Спеша отгородиться от своего нечаянного открытия, Резанов затворил створки окна: «Воистину Христос, находясь в пустыне, трижды избежал соблазна, а мы — простые смертные — принуждены жить в мире святотатства и кривых зеркал».
6
О, недремлющая совесть, наш вечный и несговорчивый судия! Скольких в общем-то добрых и не подлых людей довела ты, бессонная, до полного самоотречения и даже наложения на себя рук… Сколько благополучных и благородных семейств разрушила откровенным признанием оступившегося супруга, вместо того чтобы сохранить, благоразумно промолчав… Сколько служебных карьер загубила, не позволив человеку заглядывать в рот властям предержащим, старшим по чину… Скольких, однако, и спасла от лап сатаны. Ты — неоднократная победительница в схватке с людскими пороками, слабостями и соблазнами. И лишь в одном противостоянии не всегда удается тебе одержать победу. Там, где противницей твоей выступает Страсть — не Любовь, а именно антипод последней, в коей божественная составляющая, ведущая к вечному блаженству, подменена врагом человеческим одним, испепеляющим душу желанием…

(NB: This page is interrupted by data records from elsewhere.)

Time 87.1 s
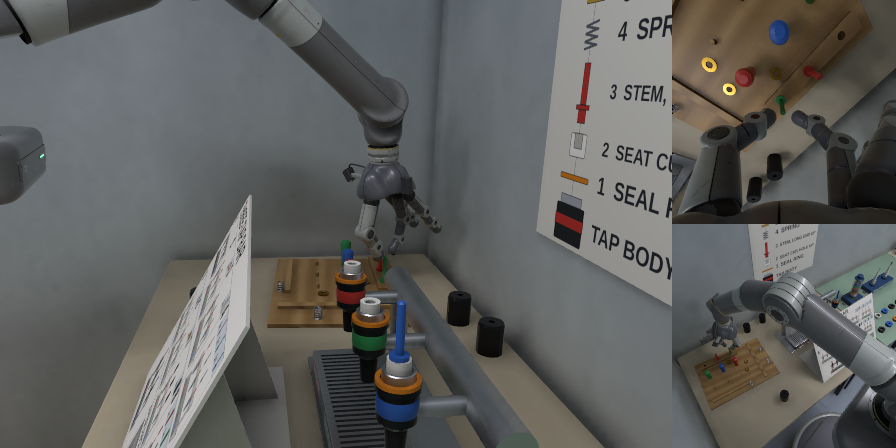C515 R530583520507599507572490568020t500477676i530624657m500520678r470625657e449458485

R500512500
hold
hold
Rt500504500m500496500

Насколько богопротивны эти ее рассуждения, Елизавета Яковлевна понимала и сама. Разумом, но не сердцем… Сердце ее, воспитанное на французских романах, подсказывало генеральше, что crime passionnel только наполовину — преступление!
И это супруга камчатского губернатора ощущала снова и снова, получая одну за другой записки от графа, полные, как ей казалось, искреннего чувства. Хотя она и не ответила ни на одно из посланий графа, тем самым лишая кого бы то ни было возможности злословить по ее поводу, в душе у Лизы творилось нечто, объяснимое лишь одним словом — «сражение». С одной стороны, словно гренадеры, стояли ее совесть и стыд перед Богом, мужем и людьми, с другой — подобно вражеской коннице, налетали на них воспоминания, романтические надежды и соблазны, которые однажды уже чуть не толкнули Лизаньку Федорову на побег с графом Толстым из отеческого дома.
К торжеству лукавого, эти соблазны день за днем, шаг за шагом все больше теснили в душе Елизаветы Яковлевны оплот добрых чувств, нашептывая извечное: «Живем однова…» Молодая женщина, истосковавшаяся по свету, знакам внимания и тому состоянию влюбленности, которое, как шампанское, будоражит нашу жизнь, из последних сил сопротивлялась этой вновь вспыхнувшей страсти.